Com a palavra, Paulo Camiz, geriatra e professor de clínica geral do HC-FMUSP (Hospital das Clínicas da Faculdade de Medicina da Universidade de São Paulo): “Na presença do médico, tenha uma conversa franca com esse idoso e dê a ele informações para que se convença a mudar de atitude. Por exemplo, se é um sujeito funcional, mas está com osteoporose, explique que se cair por descuido e sofrer algum dano, a vida dele vai mudar do dia para a noite e para pior. Conscientize-o de que depois de um ano, 30% dos idosos que fraturam o fêmur [osso da coxa e o mais longo e volumoso do corpo humano] morrem.”
Vale fazer alertas relacionados também a outras doenças, como hipertensão, diabetes e cirrose. É sempre melhor o convencimento de forma amistosa a respeito daquilo que pode fazer muito mal à saúde e, nesse sentido, com dificuldades para argumentar ou sozinho, mobilize pessoas íntimas ou próximas desse idoso (filhos, irmãos, netos, cônjuge, sobrinhos, amigos). O suporte de psicólogos e assistentes sociais também é bem-vindo e eles ajudam a mediar conflitos.

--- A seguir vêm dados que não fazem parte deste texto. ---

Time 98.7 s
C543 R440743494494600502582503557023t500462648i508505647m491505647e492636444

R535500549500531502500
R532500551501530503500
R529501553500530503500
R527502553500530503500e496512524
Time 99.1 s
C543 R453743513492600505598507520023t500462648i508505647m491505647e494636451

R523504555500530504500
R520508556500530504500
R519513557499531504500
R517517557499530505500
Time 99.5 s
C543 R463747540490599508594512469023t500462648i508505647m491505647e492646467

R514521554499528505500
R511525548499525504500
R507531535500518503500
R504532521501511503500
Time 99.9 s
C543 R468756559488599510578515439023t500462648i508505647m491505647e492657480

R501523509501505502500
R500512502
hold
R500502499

Problema pode estar nos filhos
A participação de especialistas nesse processo ainda serve para identificar se excessos estão sendo cometidos pelos filhos ou cuidadores mais jovens que o idoso. Em psicoterapia voltada para a terceira idade, se descobre como está a rotina familiar e social, os cuidados prestados, o emocional e psicológico dos indivíduos, que podem estar enfrentando dificuldades em expor o que sentem sobre perdas, desafios, descobertas e adaptações relacionados à velhice.

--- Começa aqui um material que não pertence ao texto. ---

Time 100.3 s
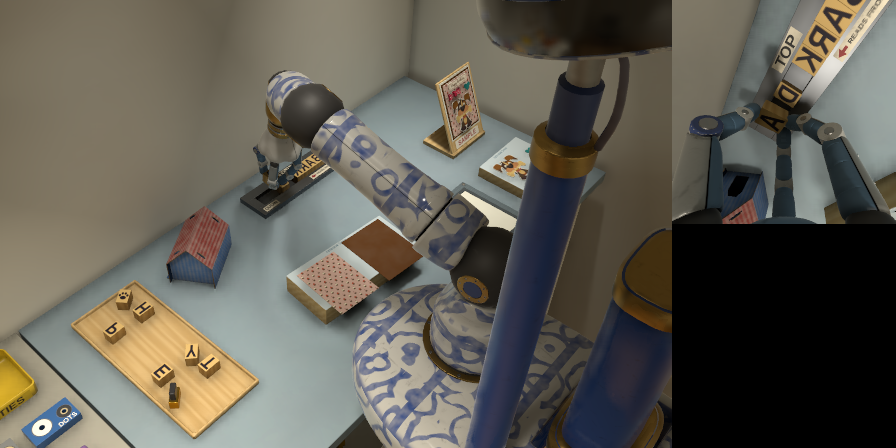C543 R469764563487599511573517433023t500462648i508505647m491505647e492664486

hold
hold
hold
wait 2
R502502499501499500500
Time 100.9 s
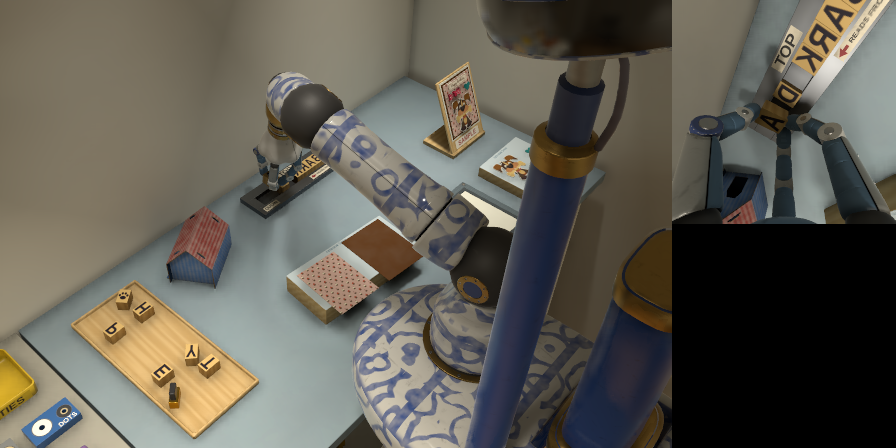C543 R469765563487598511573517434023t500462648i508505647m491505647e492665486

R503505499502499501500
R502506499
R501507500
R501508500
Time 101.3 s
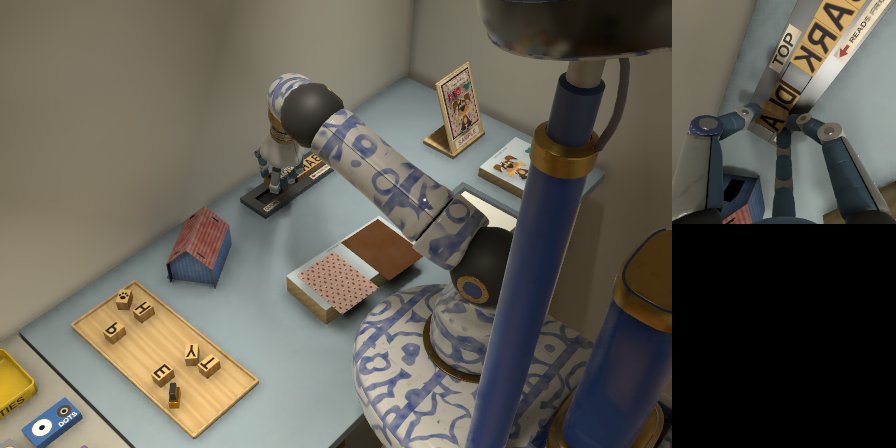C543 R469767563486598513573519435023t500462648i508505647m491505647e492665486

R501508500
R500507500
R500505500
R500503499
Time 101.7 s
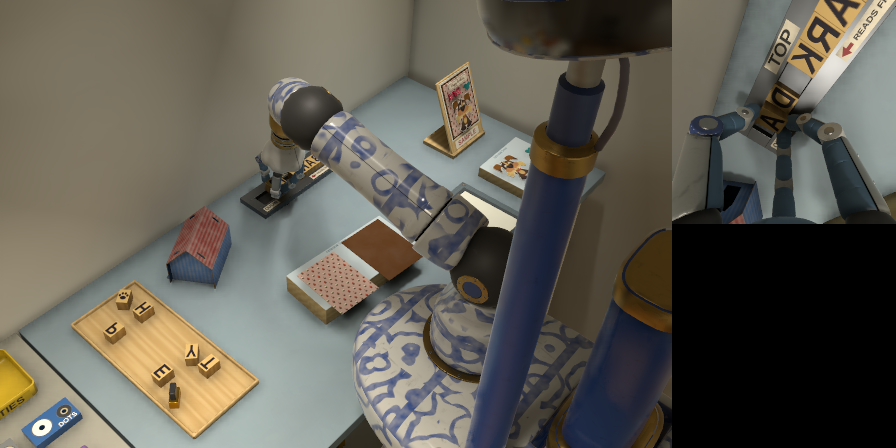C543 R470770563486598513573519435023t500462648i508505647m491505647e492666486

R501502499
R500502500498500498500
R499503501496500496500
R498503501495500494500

“Lido com muitos casos assim, em que a família relata que o idoso está lúcido, mas muito ‘indisciplinado’. Ora, se está rebelde, será que não é por que estão agindo de forma errada com ele? É necessário se colocar no lugar do idoso, que trabalhou a vida inteira, criou a todos com todo cuidado e esforço e agora é tratado como uma criança, porque os filhos acham que podem mandar nele”, informa Cláudia Messias, psicóloga do Hospital Geral de Palmas (TO). Outra psicóloga, Lara Rocha, da clínica Amar Mente e Corpo, de Salvador, e parceira da Central Nacional Unimed, cita que o envelhecimento não é uma doença e defende que o idoso seja ajudado a se “reencontrar” nessa fase.

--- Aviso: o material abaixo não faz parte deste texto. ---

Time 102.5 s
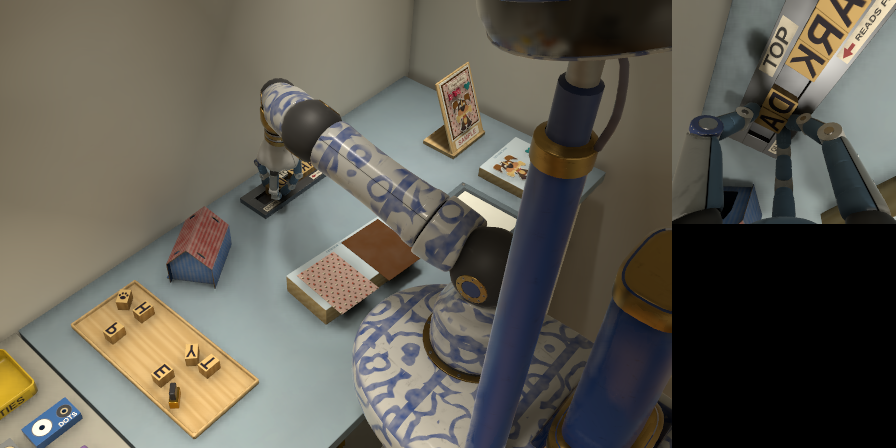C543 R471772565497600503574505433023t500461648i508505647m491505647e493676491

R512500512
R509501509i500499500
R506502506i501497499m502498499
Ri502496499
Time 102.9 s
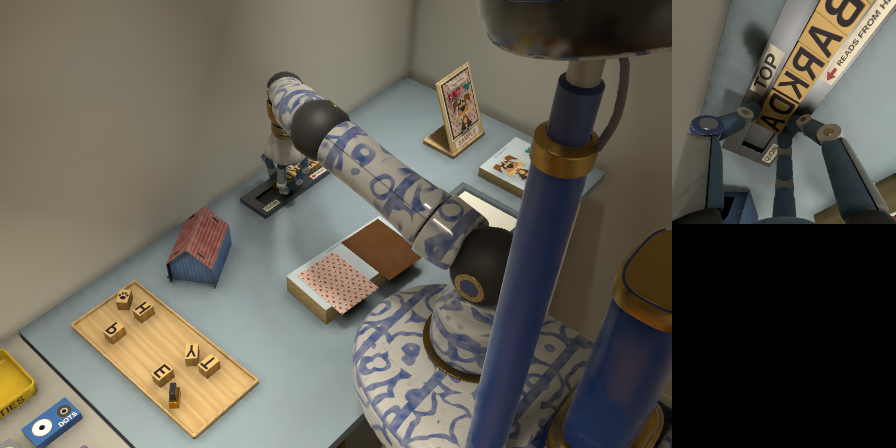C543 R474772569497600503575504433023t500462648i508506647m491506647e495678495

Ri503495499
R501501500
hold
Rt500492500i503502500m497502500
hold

“Que faça acompanhamento psicoterapêutico, mas também participe de grupos específicos para idosos e de apoio, além de atividades físicas e outras que para ele sejam importantes. Deve ser um processo feito com cuidado.” Messias finaliza que é preciso respeitar o repertório de vida dos mais velhos, assim como suas vontades, decisões e nunca criticar, acusar e ofender, mas agir com muita paciência, educação e amor.
“Se está enfrentando dificuldades, busque fazer algum tipo de barganha. Por exemplo: ‘Pai, se você fizer tal coisa hoje ou for ao médico, vamos naquele lugar que você tanto gosta? Eu te levo’. Desse jeito. Só não passa por essa fase quem acaba morrendo cedo.”